Thumbs up? Sentiment Classification using Machine Learning Techniques
Bo Pang, Lillian Lee, Shivakumar Vaithyanathan
TL;DR
The paper investigates automatic sentiment classification of online text, focusing on positive versus negative movie reviews, and evaluates supervised ML approaches on an IMDb-derived corpus to assess the relative difficulty of sentiment versus topic classification. It compares three standard bag-of-features classifiers—Naive Bayes, Maximum Entropy, and Support Vector Machines—using a unified feature representation with 700 positive and 700 negative reviews, negation tagging, and unigram/bigram features in a three-fold cross-validation setup.
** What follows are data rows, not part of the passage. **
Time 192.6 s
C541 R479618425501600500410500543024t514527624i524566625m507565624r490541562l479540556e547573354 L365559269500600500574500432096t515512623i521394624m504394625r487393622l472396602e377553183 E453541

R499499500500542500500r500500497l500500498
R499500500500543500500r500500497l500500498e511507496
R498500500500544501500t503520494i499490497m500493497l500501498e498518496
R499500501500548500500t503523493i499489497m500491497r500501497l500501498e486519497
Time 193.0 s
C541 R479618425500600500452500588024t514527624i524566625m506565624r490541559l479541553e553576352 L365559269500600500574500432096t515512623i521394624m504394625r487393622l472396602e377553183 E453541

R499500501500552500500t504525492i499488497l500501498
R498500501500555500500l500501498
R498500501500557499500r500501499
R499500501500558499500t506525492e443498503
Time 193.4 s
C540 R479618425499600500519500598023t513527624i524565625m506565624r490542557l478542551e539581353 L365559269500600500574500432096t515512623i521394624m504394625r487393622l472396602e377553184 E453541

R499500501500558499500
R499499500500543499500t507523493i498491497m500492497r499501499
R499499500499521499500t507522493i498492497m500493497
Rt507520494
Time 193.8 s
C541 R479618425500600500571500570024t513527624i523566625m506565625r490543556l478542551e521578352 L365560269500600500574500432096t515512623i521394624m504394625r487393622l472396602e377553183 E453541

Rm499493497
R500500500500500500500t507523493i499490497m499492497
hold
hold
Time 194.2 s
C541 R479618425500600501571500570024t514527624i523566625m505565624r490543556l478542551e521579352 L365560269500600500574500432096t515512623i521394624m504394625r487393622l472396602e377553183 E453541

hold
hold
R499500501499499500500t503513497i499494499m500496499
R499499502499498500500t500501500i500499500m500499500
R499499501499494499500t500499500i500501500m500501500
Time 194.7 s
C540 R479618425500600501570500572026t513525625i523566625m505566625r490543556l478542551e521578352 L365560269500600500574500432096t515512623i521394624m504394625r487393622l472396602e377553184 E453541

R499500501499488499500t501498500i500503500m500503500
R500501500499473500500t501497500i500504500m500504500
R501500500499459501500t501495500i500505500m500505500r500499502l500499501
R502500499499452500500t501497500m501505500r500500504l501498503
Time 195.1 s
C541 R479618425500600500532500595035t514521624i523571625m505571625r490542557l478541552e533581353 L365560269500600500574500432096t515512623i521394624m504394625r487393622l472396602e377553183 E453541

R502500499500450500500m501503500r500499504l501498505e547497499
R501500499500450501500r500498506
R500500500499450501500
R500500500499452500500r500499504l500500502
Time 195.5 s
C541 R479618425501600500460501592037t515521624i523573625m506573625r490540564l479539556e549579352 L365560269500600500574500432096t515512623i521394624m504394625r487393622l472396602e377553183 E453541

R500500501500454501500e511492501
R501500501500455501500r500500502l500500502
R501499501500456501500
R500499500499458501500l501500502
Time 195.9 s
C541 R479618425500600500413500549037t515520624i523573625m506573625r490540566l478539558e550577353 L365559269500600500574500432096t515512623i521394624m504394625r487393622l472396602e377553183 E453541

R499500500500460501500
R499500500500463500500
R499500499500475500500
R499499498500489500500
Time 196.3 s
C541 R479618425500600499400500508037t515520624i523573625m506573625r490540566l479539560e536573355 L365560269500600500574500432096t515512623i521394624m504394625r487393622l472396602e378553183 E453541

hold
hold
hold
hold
The results show that supervised methods outperform baselines, with SVM tending to achieve the best performance; unigram presence features are the most effective, while bigrams generally provide little or no gain and can hurt, and POS features offer only modest gains for NB but can degrade SVM. The authors argue that sentiment is subtler than topic cues, highlight the value of corpus-driven features and negation handling, and suggest future work on discourse- and sentence-level analysis to further improve sentiment detection.
Abstract
We consider the problem of classifying documents not by topic, but by overall sentiment, e.g., determining whether a review is positive or negative. Using movie reviews as data, we find that standard machine learning techniques definitively outperform human-produced baselines. However, the three machine learning methods we employed (Naive Bayes, maximum entropy classification, and support vector machines) do not perform as well on sentiment classification as on traditional topic-based categorization. We conclude by examining factors that make the sentiment classification problem more challenging.